それがいったい、なんのフレーズだったか思い出せないまま、昨日からずっと、頭のなかでリフレインされていた。
彼が帰らぬ夜が恐ろしい
古いノートを引っぱり出して、見つけた。高校生のときのノート。その後のものはほとんどすべて失っているのに、あの頃のものだけ残っている。
「韓国からの通信」(T・K生)に引用されていた詩。
彼が帰らぬ夜が恐ろしい
彼が帰って来られぬ土地が恐ろしい
彼が帰って来られぬ土地で生きている私が恐ろしい
しかし私は決して何も忘れない
おお、記憶させよう
われらの名で呼んでみる
自由、わが愛よ
高校生のとき、ソウルの大学生と文通していて、2週間ごとに長い手紙をもらった。青インクのきれいな筆記体の文字。「テス」や「人間の条件」や手紙のなかで彼が紹介してくれる本を、私はせっせと読んだのだ。光州事件のとき、返事が返ってこなかった。必ず2週間で届いていた返事がこなくて、3週間たち4週間たったとき、不安で泣いたことを覚えてる。
もう一度手紙を書いて、2週間後に届いたのは、変わらぬやさしい手紙だった。どちらの手紙かわからないが、どちらかの手紙が届かなかったのだ。
「光州のことは北朝鮮の陰謀で、日本の報道は北のスパイである在日朝鮮人によって操作されているのだろう」と書いてあった。「ぼくらは政治の話はやめよう」と諫めてあった。その言葉がおそろしかった。ソウルの春、という言葉は美しく聞こえたが、朴 正煕が暗殺されたからといって、たちまち民主化がやってきたわけではなかったのだ。
私はいまこの国が恐ろしい。
朝鮮学校を、朝鮮学校だけを、高校無償化から排除する法的根拠はない。法的根拠のないことを、首相自ら平然とやってのけるっていうのは、しかもそれを、誰も撤回させられないっていうのは、どういうことか。
戦後ずっと、在日朝鮮人に対して当然与えるべき権利を与えずにきて、いままた朝鮮学校に対してこの仕打ちで、子どもたちに対して残酷で、そういう国で生きていることが恐ろしい。

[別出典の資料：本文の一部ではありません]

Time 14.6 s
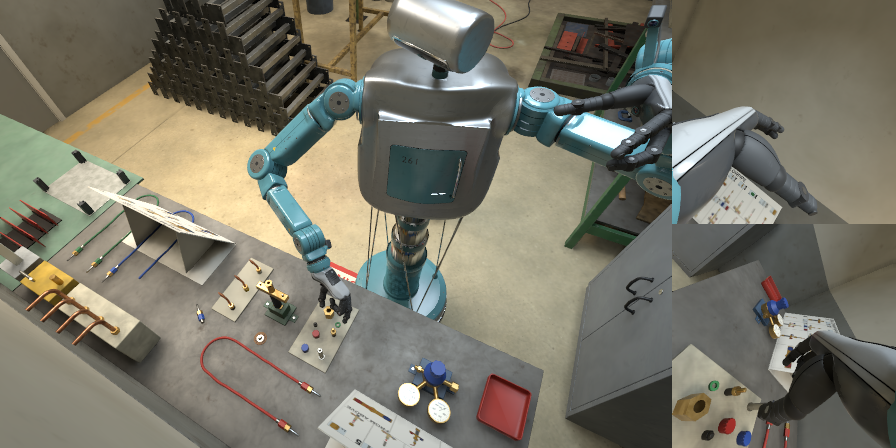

そういうことを、他人事のようにぼんやりゆるしている日本人がおそろしい。
もちろんこの国はいままでだってずっと残酷だったが、民主主義国家でいい国だと思っていられたのは、金の力で思いあがっていられただけのことで、そもそも朝鮮半島の戦争で儲けて経済復興できたおかげで、これから貧しくなっていったら、どれだけ無惨だろうな。
無惨だろうな。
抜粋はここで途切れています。